Interesting. The Ziru Sirka must have operated more like three smaller empires ("Bureaux" indeed!) than one massive one. Three polities with a radius of 45 parsecs or so. Interesting implications.

One of the Bureaux was probably HQ'ed at Vland. That would reach from the near edge of Deneb to Antares, Windhorn to Dagudashag.

Any idea where the other two were headquartered? Perhaps one in Ilelish, and the other in Massilia?
 
sounds about right. But it was 4 Bureax, not three. It just that Nasirraaka, Sharushid, and Makidhadrun are the three which survived.

And Gashiida was the local capital for the Solomani Rim. (Imperium board game)
 
Originally posted by Aramis:
sounds about right. But it was 4 Bureax, not three. It just that Nasirraaka, Sharushid, and Makidhadrun are the three which survived.
The 1st Imperium had three bureaux. The 3rd Imperium had a fourth Vilani megacorporation called Zirunkarish (I'm not sure of the spelling). When the Ziru Sirkaa constituted itself, Zirunkarish applied for status as a bureau in the Restored Vilani Empire and had it granted.


Hans
 
Originally posted by robject:
Interesting. The Ziru Sirka must have operated more like three smaller empires ("Bureaux" indeed!) than one massive one. Three polities with a radius of 45 parsecs or so. Interesting implications.
Kind of like the Eastern/Western Roman empire split?

But that was an empire 'falling apart' - once the first part of the 1I grew too big, did one or more of the bureaux then decided to start their own subempire a good ways away from Vland?

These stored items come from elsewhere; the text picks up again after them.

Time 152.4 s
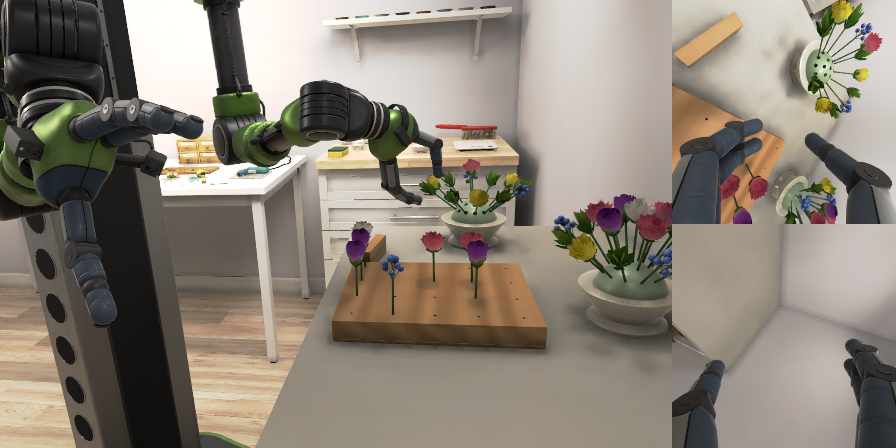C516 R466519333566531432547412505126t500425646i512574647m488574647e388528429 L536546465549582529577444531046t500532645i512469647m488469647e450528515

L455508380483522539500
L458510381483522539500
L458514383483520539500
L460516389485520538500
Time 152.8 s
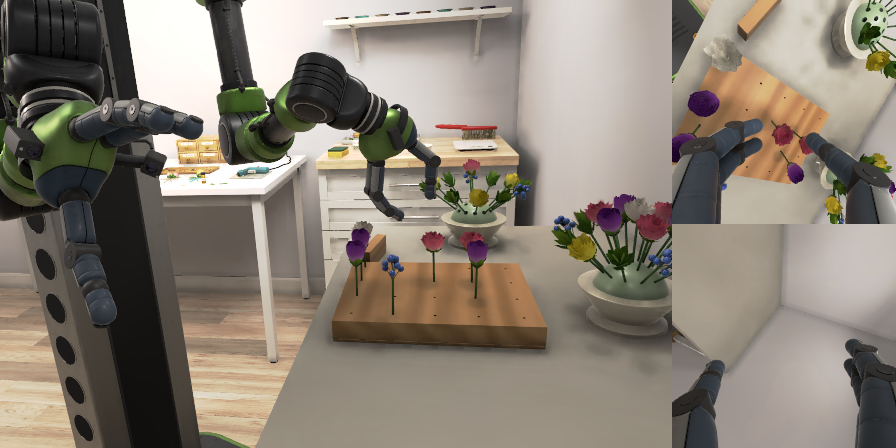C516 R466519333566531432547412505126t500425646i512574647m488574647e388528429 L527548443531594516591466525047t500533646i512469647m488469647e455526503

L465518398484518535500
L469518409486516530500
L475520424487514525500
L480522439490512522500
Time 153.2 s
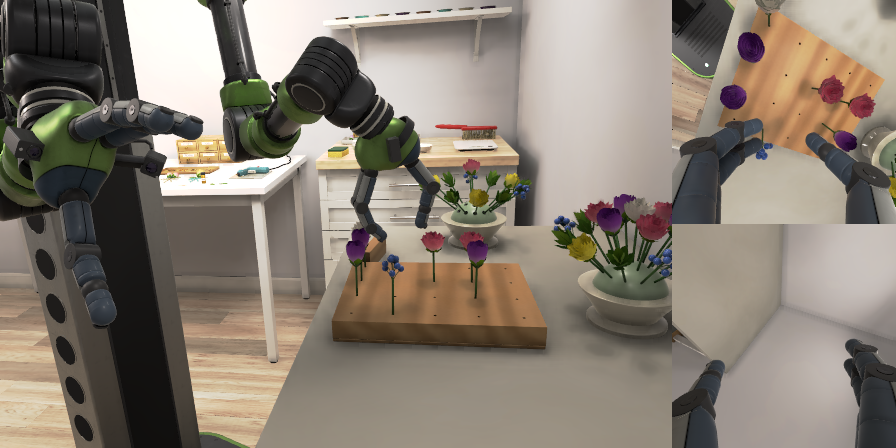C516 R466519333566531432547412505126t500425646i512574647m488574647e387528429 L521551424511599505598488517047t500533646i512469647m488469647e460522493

Or did they establish new sub-empires a good bit closer to Vland than you'd think looking at the extent of the 1I at it's height and then maybe move capitals once their sub-empires got too big?

Either way, I think life under 1I Vilani rule would be pretty tough - they already worked hard to make sure no one else had jump technology and all worlds in their desmesne were 'consolidated'. There probably wasn't a lot of freedom/civil liberties, etc. etc.
(And imagine the Terrans trying to tell them they had rights, after thousands of years of this. Part of why the 2I failed, and why institutions like the nobility work/are accepted/make the common old 1I peoples feel comfortable.)

Unless you want to change Jump, I think Aramis is right - the size is set by the distance your polity can exert control over (six months core to frontier). Unless it is more a confederation of sub-empires of the same/similar culture. (Think how big a 1I-style imperium could be with J-6 technology - three bureaux controlling an area the size of the 3I?)

Rob
 
Not like East/West empire at all; you're right, it was a split, not a united empire.

I don't think we have anything like it to compare. Nevertheless, they had to govern all that space for millenia somehow, and distributed uber-control is the only way I can think of it.

It also helps explain how the Terran Confed was able to topple it. It's already brittle and not communicating with itself.

And it also explains why the Rule of Man was unable to hold it together as it fell apart: they created one administrative capital.

In game terms, I don't suppose it matters very often.